On 28 April, Stability AI, in collaboration with its multimodal AI research lab DeepFloyd, announced the research release of DeepFloyd IF, a state-of-the-art text-to-image cascaded pixel diffusion model.
What’s exciting about DeepFloyd IF is its ability to generate text in images, something no open-source model has been able to do reliably until now.
DeepFloyd IF leverages the T5 model to generate coherent and clear text alongside objects with different properties and spatial relations. This capability has previously been a challenge for most text-to-image models.
There are a few other points to note as well:
Deep text prompt understanding
Utilising the large language model T5-XXL-1.1 as a text encoder, DeepFloyd IF’s generation pipeline incorporates a significant number of text-image cross-attention layers, ensuring better alignment between prompts and generated images.
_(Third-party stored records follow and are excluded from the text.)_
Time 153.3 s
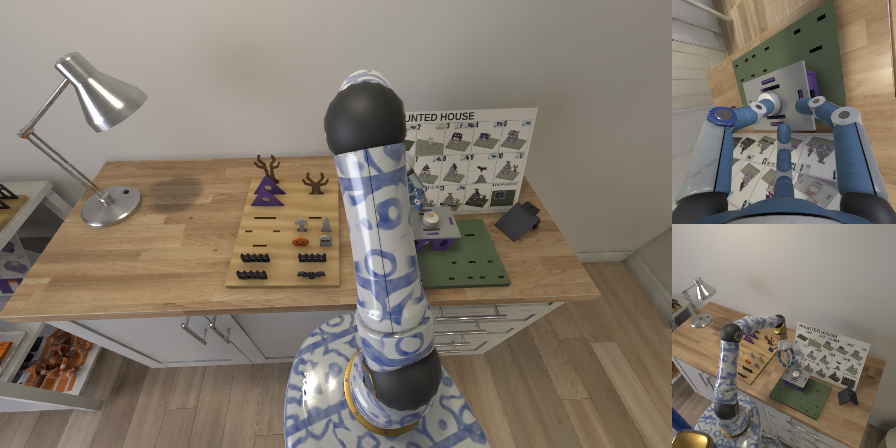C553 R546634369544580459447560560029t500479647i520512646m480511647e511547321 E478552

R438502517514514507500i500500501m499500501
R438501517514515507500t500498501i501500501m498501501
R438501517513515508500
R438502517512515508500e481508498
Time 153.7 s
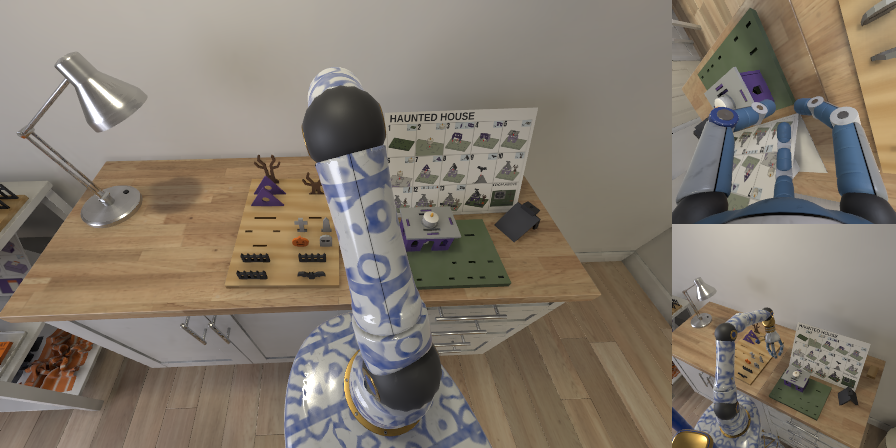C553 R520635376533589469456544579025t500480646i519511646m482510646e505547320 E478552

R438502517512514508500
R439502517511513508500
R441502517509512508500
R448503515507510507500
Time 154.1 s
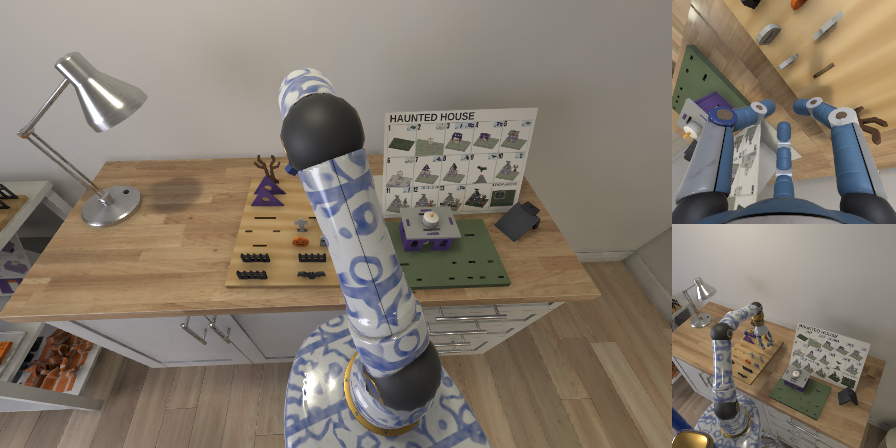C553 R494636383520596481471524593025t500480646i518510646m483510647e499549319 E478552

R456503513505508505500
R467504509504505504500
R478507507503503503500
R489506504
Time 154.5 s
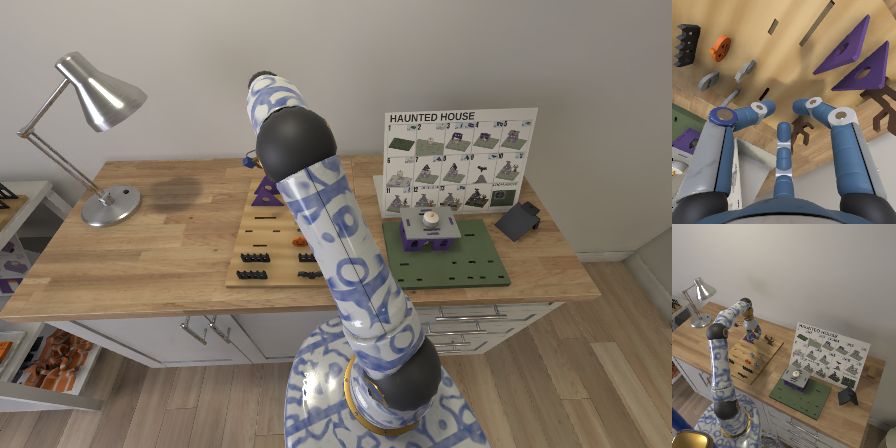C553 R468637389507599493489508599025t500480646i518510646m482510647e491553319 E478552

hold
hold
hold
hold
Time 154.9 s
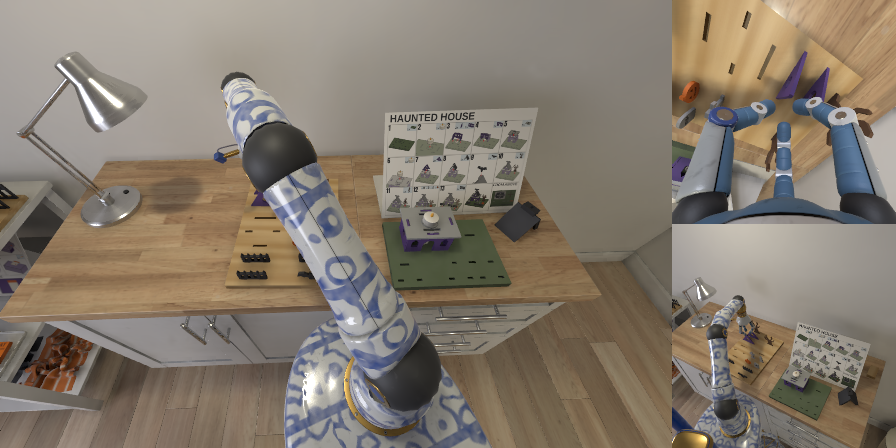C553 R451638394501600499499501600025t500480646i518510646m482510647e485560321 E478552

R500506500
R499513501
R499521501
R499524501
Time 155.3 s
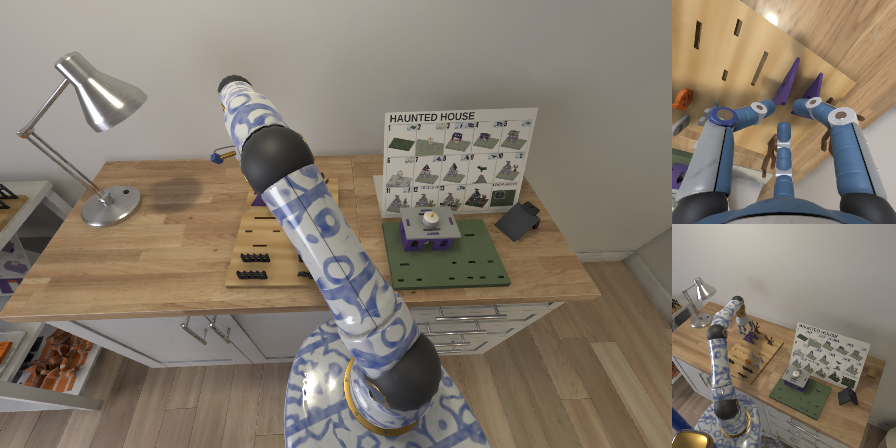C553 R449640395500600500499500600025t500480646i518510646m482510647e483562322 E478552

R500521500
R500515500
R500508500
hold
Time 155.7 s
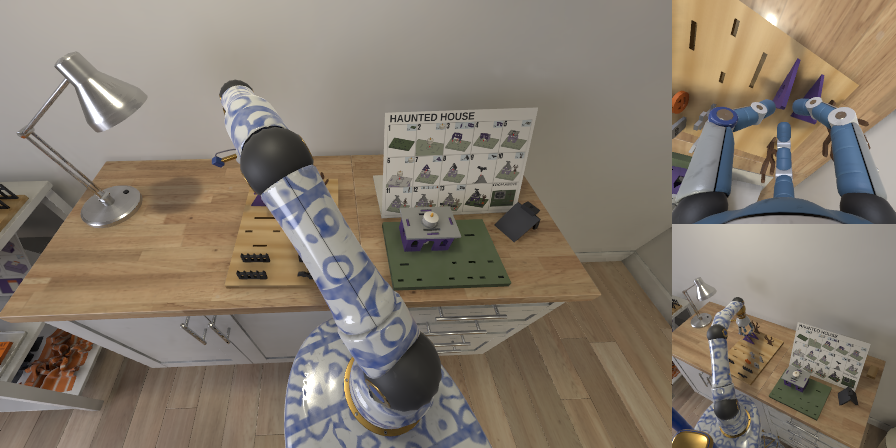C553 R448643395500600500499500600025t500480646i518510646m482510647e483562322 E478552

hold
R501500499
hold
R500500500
High degree of photorealism
DeepFloyd IF achieves a remarkable zero-shot FID score of 6.66 on the COCO dataset, a key metric used to evaluate the performance of text-to-image models. The lower the FID score, the better the performance.
Aspect ratio shift
The model can generate images with non-standard aspect ratios, such as vertical, horizontal, or the standard square aspect, allowing for greater flexibility in the types of images produced.
Zero-shot image-to-image translations
DeepFloyd IF can modify images by resizing the original image to 64 pixels, adding noise through forward diffusion, and using backward diffusion with a new prompt to denoise the image. In inpainting mode, this process occurs within the local zone of the image.
The style can be further altered through super-resolution modules via a prompt text description, enabling modifications to style, patterns, and details while maintaining the basic form of the source image—all without the need for fine-tuning.
The model is currently available on a non-commercial, research-permissible license.